Now, like any surly convict with blood on his shirt that is hiding on in your home, Frank quickly begins to make himself useful, cooking meals, repairing porches, changing oil, and other sterotypical manly things. Each train whistle that goes by in the distance becomes just another delayed departure excuse. The cops are prowling the streets looking for him, but gosh, Adele needs a man, and Henry needs a father. Frank even shows Henry how to properly throw a baseball! I’m not even kidding.
Surprisingly early in the plot (he’s been there, what, a day?), Frank is showing Adele how to make a perfect, moist, peach pie, Ghost-pottery-scene style (groan), and I had to stifle a giggle. I had to double-check to make sure that this wasn’t a Nicolas Sparks story. (It’s not, it is based on a book by Joyce Maynard.)

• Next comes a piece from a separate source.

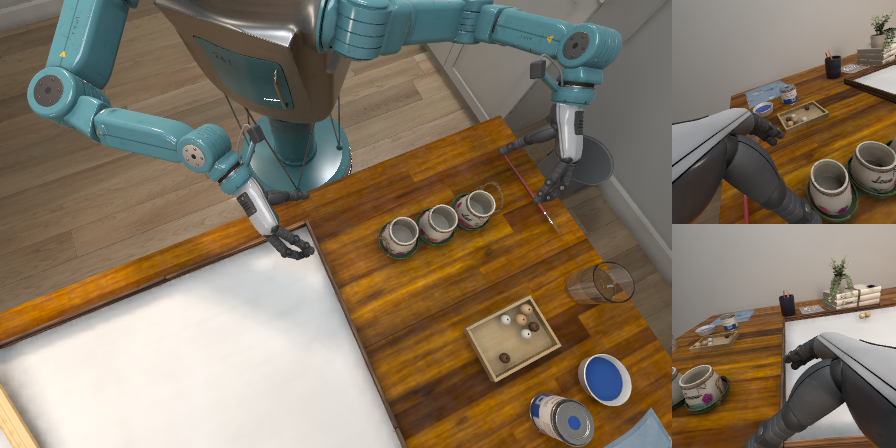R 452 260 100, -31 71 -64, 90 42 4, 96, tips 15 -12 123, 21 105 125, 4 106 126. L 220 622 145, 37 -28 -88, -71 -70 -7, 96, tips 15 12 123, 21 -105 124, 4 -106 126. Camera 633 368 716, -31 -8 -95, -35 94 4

I overheard a woman say later that she thought the film was beautiful. The quality folks involved (Winslet, Brolin, and director Jason Reitman) sure take this bizarre romance very seriously. A thin balancing act between a tense Stockholm-syndrome kidnapping thriller, and moist-peach-pie lonely-woman porn, it never quite works. What is Adele thinking? Sure, Frank has good, strong arms, and is way manlier than her ex-husband… but, well, I guess since the story takes place in 1987, so she can’t really Google him.
Labor Day is apparently tailor-made for fans of escaped felon/lonely housewife slash fiction. Is that a thing? Heck if I know, but if you fall for that sort of fantasy, it is the movie for you!